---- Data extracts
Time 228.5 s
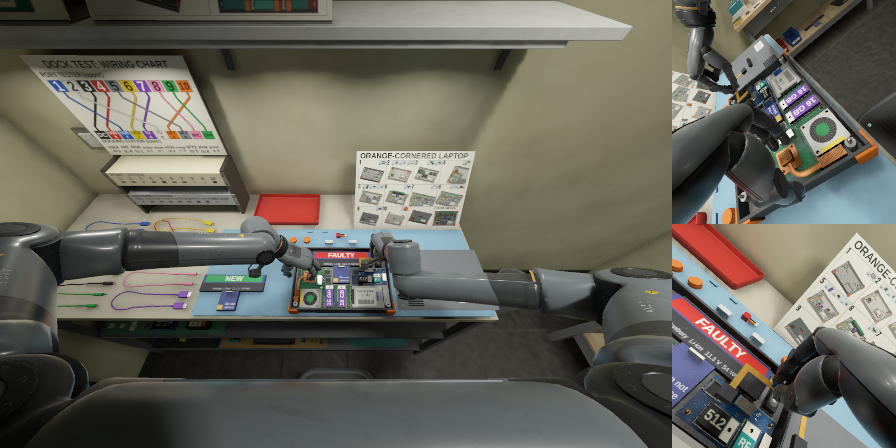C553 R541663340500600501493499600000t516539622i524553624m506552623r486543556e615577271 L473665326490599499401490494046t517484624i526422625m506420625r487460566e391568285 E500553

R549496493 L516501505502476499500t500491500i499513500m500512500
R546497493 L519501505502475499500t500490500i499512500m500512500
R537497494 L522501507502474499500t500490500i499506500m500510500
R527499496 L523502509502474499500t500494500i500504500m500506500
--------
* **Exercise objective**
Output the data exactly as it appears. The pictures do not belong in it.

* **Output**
Time 228.5 s
C553 R541663340500600501493499600000t516539622i524553624m506552623r486543556e615577271 L473665326490599499401490494046t517484624i526422625m506420625r487460566e391568285 E500553

R549496493 L516501505502476499500t500491500i499513500m500512500
R546497493 L519501505502475499500t500490500i499512500m500512500
R537497494 L522501507502474499500t500490500i499506500m500510500
R527499496 L523502509502474499500t500494500i500504500m500506500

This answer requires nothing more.